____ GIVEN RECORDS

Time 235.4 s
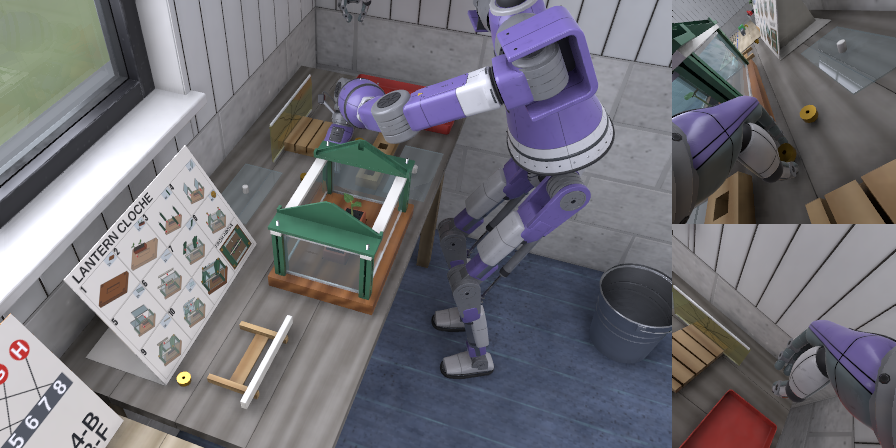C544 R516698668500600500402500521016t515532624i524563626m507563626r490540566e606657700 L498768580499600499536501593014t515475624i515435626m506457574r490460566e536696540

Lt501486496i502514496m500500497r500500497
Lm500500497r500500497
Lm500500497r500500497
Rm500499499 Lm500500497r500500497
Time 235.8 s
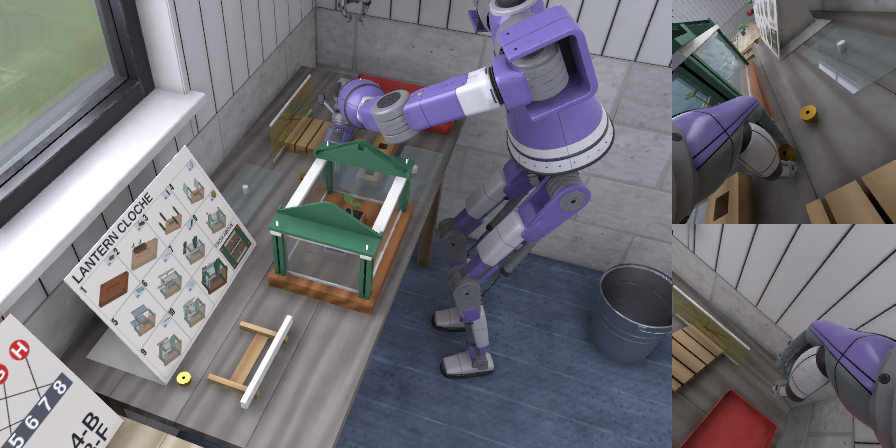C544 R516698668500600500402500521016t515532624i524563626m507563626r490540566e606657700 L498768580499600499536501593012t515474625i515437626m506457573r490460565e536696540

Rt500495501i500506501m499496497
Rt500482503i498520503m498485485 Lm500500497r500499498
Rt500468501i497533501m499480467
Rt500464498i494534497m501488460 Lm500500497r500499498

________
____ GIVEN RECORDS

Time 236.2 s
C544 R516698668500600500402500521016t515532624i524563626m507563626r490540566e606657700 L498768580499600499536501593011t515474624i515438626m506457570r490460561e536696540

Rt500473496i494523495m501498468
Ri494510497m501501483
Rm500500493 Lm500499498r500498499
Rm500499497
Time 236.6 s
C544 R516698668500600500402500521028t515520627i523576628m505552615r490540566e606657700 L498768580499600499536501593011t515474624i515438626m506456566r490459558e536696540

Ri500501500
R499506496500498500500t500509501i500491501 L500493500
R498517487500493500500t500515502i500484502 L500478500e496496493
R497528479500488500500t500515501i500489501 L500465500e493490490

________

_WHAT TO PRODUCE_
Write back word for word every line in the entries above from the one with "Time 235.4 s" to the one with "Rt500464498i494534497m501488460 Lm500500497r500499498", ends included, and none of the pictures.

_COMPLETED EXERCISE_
Time 235.4 s
C544 R516698668500600500402500521016t515532624i524563626m507563626r490540566e606657700 L498768580499600499536501593014t515475624i515435626m506457574r490460566e536696540

Lt501486496i502514496m500500497r500500497
Lm500500497r500500497
Lm500500497r500500497
Rm500499499 Lm500500497r500500497
Time 235.8 s
C544 R516698668500600500402500521016t515532624i524563626m507563626r490540566e606657700 L498768580499600499536501593012t515474625i515437626m506457573r490460565e536696540

Rt500495501i500506501m499496497
Rt500482503i498520503m498485485 Lm500500497r500499498
Rt500468501i497533501m499480467
Rt500464498i494534497m501488460 Lm500500497r500499498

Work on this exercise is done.